Clinical supply integration or “giving control of your healthcare organization’s supply chain expenses to the people who have the most influence over it – your clinicians” is more than a touchstone. It should be considered mission critical if you are to be truly successful in effectively managing your clinical supply expenses. However, these three mistakes should be avoided in doing so:
3 Mistakes in Clinical Supply Integration That Make Your Job Harder
1. Believing That Your Value Analysis Teams Fill This Role. Even though a value analysis team’s membership is composed mostly of clinical members, these individuals are only consulted on the appropriateness of new product, service, and technology purchases and new group purchasing contracts. They aren’t generally asked to evaluate current supply chain expense practices that could be wasteful, inefficient, or out of date that affect their clinical operations. That’s why expanding the scope of your value analysis agenda to broaden your clinicians’ involvement in your supply chain practices can be beneficial to all involved parties.
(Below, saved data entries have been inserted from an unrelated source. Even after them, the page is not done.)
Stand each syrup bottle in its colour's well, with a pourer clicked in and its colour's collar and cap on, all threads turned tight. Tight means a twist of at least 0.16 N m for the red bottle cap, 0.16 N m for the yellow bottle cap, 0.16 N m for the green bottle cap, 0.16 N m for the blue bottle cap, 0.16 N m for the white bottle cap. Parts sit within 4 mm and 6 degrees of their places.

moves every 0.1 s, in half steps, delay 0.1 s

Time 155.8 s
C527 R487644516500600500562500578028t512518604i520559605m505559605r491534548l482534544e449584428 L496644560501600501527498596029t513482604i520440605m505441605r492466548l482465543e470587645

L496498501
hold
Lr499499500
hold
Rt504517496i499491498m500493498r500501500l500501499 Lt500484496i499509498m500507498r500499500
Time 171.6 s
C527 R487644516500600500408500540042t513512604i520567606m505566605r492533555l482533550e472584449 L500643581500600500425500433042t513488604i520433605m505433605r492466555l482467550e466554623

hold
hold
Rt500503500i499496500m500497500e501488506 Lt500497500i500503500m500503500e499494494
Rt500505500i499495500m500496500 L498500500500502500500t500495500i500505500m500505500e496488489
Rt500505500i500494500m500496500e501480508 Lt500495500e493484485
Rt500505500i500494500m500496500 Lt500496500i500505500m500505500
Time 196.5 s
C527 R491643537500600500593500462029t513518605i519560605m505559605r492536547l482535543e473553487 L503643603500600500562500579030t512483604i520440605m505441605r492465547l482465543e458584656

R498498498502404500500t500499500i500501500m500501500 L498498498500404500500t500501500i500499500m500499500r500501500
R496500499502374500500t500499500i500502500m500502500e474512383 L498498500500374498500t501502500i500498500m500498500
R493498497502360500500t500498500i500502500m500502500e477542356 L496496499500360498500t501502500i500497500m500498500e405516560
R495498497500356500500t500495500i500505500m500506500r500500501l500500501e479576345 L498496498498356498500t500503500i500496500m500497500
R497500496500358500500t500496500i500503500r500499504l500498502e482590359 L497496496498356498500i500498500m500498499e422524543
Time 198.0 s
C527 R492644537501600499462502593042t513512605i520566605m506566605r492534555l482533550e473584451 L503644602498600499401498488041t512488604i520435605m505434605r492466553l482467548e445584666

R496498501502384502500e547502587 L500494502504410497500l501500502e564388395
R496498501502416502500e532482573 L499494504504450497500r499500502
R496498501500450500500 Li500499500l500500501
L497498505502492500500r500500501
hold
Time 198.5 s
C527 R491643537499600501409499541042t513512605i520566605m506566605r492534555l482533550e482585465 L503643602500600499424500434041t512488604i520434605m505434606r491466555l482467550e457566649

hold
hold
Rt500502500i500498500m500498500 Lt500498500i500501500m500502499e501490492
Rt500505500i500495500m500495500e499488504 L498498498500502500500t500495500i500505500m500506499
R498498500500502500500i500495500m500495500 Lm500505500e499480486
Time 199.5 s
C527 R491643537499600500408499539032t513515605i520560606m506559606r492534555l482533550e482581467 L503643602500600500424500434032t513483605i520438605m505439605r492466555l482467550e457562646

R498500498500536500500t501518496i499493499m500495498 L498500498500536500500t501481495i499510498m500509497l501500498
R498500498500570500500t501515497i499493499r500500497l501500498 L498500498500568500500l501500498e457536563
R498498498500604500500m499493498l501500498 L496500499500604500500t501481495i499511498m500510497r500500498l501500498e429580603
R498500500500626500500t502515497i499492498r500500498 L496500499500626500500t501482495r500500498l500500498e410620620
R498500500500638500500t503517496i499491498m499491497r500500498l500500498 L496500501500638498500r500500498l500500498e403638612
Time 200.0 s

2. Not Providing Consumption/Utilization Data To Your Frontline Clinicians. As we often mention, no clinical practice or behavior can be changed successfully without the agreement of the clinicians who own the product, service, or technology in question. That’s why providing consumption/utilization data (at least quarterly) to your frontline clinicians is key to having them change their problematic or questionable practices or behavior. For you see, we all like the changes we make ourselves based on our own data as opposed to being pressured to do so by an outsider.
3. Avoiding Sharing Peer Comparative Value Analysis Analytics With Your Clinicians. Another powerful persuasive change management tool is the sharing of comparative value analysis analytics with your frontline clinicians that compares their supply expense practices to their peers. For instance, some time back we shared peer consumption data on contrast media doses with a client’s medical director who was leery of making changes to his contrast media doses until he saw that his peer’s community standard was much lower than his current doses. This data smoothed the way to lowering his doses to match the community standard without any resulting pressure or arm twisting.
We all want to see our supply departments become more integrated with our healthcare organization’s clinical departments because it makes everyone’s job much easier. Yet, it won’t happen unless you hand over more control to your frontline clinicians by providing them with the data, comparative analysis, and input that is necessary to unify your supply chain department more closely with your clinical departments.